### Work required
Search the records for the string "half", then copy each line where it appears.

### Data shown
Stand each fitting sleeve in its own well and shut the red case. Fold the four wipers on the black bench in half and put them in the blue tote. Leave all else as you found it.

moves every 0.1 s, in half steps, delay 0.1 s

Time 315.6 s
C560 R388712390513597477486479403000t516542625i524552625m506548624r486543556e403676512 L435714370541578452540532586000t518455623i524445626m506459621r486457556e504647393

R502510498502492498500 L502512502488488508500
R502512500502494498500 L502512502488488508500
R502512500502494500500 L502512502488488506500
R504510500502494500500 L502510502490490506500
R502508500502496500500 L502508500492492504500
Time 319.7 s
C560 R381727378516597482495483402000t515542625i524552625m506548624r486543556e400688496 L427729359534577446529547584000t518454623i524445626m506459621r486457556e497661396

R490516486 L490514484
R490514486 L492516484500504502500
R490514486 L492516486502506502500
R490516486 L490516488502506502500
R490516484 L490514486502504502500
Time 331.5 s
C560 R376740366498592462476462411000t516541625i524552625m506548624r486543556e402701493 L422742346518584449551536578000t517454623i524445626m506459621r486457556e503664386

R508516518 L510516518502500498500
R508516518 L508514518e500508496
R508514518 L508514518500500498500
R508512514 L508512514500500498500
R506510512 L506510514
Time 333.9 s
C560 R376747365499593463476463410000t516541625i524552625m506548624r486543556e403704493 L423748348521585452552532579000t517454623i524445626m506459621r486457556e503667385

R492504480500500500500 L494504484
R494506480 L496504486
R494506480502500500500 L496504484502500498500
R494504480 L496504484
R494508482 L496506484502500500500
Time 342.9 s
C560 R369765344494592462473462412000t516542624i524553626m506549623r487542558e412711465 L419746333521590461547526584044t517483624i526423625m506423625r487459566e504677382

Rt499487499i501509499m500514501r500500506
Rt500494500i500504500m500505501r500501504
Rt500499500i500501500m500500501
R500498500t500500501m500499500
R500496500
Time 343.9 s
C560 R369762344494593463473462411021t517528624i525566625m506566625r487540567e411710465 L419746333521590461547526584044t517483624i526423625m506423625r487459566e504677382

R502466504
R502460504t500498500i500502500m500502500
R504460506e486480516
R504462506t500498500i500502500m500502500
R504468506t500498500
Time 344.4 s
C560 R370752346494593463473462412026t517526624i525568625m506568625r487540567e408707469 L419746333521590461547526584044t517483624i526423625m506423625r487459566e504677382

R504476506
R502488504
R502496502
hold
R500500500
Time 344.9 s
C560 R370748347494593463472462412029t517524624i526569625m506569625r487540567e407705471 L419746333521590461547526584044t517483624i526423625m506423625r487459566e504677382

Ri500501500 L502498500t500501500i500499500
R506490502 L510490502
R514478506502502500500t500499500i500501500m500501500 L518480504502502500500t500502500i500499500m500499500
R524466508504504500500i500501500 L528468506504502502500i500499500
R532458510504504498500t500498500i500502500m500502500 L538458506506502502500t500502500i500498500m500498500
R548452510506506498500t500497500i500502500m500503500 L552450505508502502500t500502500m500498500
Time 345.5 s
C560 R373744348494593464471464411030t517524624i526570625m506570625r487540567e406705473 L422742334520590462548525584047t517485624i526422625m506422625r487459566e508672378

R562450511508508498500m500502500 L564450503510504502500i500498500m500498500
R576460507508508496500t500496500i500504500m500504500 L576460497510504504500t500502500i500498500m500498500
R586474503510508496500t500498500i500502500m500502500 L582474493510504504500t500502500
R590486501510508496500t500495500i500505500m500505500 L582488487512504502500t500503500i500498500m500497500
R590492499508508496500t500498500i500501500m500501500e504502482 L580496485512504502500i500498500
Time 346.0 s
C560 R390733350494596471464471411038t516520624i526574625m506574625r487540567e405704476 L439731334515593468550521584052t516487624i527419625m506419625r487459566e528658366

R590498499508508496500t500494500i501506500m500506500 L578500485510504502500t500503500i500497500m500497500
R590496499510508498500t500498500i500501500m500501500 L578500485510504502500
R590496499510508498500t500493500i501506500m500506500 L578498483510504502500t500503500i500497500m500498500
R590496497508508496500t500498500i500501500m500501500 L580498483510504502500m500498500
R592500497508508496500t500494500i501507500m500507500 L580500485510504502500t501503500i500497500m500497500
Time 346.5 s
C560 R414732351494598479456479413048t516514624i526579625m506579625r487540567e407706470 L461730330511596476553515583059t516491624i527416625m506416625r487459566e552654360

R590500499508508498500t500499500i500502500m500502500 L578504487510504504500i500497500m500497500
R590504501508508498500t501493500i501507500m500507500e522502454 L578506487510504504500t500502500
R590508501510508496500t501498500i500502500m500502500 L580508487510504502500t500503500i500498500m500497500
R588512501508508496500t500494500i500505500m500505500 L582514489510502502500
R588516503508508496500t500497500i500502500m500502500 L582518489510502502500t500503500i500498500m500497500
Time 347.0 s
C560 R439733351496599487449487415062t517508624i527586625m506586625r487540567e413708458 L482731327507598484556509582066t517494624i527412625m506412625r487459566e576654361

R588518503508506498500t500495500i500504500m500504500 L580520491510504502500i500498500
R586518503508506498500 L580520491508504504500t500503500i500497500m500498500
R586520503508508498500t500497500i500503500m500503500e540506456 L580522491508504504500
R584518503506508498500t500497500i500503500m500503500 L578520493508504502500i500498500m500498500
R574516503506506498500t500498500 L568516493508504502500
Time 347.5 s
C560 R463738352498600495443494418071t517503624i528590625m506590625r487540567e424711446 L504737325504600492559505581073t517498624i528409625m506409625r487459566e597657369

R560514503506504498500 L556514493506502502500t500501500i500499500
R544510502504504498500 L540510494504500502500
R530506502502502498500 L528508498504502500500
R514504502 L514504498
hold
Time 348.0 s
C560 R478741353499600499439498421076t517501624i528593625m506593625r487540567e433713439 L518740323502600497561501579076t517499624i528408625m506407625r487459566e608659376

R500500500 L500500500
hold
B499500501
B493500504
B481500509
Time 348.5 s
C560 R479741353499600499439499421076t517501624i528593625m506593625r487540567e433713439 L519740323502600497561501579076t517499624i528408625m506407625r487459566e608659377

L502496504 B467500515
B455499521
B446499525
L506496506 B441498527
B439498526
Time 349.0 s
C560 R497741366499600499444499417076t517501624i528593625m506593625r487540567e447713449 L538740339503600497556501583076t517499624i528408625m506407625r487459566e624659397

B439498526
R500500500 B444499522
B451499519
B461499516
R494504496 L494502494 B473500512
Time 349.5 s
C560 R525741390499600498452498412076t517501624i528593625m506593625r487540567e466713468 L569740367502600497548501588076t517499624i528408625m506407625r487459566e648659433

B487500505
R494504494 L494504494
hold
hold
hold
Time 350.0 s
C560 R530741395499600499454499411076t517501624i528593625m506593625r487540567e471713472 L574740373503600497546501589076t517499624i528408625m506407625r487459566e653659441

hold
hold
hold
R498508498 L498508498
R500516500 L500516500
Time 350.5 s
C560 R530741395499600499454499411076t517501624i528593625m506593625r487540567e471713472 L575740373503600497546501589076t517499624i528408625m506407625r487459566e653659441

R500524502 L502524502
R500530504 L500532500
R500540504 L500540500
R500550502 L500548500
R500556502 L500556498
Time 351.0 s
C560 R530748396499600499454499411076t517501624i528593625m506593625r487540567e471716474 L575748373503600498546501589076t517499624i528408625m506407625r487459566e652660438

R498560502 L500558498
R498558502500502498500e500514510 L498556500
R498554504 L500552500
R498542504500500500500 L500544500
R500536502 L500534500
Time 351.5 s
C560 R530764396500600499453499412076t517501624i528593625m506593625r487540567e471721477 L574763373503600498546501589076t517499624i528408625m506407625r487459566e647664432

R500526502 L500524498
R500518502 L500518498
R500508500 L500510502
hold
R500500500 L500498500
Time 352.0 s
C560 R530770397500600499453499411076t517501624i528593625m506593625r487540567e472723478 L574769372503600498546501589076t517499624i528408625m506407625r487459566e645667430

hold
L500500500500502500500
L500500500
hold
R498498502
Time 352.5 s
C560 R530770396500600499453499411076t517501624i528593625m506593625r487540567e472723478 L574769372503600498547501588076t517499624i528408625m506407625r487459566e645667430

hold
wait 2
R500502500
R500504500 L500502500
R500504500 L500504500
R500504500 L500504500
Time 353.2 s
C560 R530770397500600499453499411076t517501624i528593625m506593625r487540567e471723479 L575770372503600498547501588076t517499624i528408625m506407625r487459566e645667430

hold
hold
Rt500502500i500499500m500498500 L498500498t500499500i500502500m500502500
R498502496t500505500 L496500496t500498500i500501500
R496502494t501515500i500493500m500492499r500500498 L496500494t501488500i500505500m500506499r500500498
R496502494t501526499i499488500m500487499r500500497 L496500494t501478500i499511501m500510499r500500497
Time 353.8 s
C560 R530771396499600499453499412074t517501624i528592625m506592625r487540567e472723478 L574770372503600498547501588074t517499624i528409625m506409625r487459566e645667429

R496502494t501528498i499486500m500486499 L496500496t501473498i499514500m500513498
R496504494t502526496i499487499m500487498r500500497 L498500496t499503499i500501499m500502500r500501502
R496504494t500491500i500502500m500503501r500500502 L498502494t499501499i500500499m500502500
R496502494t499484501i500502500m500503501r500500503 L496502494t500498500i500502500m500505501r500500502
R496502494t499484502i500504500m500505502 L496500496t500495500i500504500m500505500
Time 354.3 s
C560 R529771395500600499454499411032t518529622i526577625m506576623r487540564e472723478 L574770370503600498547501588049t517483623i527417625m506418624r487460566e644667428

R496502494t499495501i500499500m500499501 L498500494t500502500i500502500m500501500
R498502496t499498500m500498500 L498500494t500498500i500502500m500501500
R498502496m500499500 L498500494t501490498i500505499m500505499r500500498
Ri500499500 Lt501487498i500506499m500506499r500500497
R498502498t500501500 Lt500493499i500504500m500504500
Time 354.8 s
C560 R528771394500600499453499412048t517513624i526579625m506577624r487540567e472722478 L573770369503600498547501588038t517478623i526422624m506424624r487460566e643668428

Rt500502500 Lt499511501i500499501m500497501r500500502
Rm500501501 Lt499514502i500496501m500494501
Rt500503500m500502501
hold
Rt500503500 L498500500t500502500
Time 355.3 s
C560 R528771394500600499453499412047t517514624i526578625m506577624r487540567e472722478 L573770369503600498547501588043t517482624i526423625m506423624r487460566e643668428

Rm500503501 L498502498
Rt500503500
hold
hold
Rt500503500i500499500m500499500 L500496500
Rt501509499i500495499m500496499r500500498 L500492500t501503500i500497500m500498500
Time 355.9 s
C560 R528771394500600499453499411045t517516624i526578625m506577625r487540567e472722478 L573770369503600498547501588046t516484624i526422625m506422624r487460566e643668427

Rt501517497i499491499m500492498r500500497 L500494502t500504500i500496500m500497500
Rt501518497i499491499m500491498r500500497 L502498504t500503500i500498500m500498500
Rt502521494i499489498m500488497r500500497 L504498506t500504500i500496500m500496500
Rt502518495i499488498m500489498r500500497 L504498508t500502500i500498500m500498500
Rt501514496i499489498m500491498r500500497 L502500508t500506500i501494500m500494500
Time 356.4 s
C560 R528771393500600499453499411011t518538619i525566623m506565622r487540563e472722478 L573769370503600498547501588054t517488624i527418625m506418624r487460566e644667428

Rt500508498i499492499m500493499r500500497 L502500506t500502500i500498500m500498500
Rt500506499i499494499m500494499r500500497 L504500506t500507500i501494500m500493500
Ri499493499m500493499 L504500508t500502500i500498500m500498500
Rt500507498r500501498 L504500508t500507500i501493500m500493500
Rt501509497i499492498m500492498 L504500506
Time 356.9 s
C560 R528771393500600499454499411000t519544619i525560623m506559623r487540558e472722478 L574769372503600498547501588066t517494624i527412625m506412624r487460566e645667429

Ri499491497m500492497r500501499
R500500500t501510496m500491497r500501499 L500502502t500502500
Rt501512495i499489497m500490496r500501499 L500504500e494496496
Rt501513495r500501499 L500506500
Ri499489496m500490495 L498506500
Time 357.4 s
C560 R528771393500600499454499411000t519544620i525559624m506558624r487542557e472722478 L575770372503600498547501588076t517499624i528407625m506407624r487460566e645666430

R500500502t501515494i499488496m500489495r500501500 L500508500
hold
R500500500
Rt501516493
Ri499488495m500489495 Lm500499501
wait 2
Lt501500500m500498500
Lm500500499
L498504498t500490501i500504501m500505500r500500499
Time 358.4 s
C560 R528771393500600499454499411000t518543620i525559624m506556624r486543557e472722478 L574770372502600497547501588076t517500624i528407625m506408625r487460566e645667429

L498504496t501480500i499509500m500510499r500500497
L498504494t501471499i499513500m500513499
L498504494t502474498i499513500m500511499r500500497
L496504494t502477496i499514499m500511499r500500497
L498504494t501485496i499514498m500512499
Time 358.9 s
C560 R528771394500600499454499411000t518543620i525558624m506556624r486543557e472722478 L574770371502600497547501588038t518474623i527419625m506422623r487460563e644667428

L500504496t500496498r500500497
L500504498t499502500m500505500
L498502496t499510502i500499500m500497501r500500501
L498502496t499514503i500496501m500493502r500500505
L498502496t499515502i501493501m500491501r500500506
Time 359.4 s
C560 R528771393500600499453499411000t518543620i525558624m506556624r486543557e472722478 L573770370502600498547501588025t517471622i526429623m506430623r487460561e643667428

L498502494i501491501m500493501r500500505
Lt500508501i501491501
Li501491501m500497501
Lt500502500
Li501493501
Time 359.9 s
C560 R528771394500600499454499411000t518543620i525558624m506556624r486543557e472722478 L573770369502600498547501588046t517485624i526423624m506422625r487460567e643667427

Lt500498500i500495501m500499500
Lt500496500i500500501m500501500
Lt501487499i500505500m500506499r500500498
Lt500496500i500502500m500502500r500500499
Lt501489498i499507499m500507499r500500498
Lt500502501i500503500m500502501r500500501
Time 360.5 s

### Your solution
Stand each fitting sleeve in its own well and shut the red case. Fold the four wipers on the black bench in half and put them in the blue tote. Leave all else as you found it.
moves every 0.1 s, in half steps, delay 0.1 s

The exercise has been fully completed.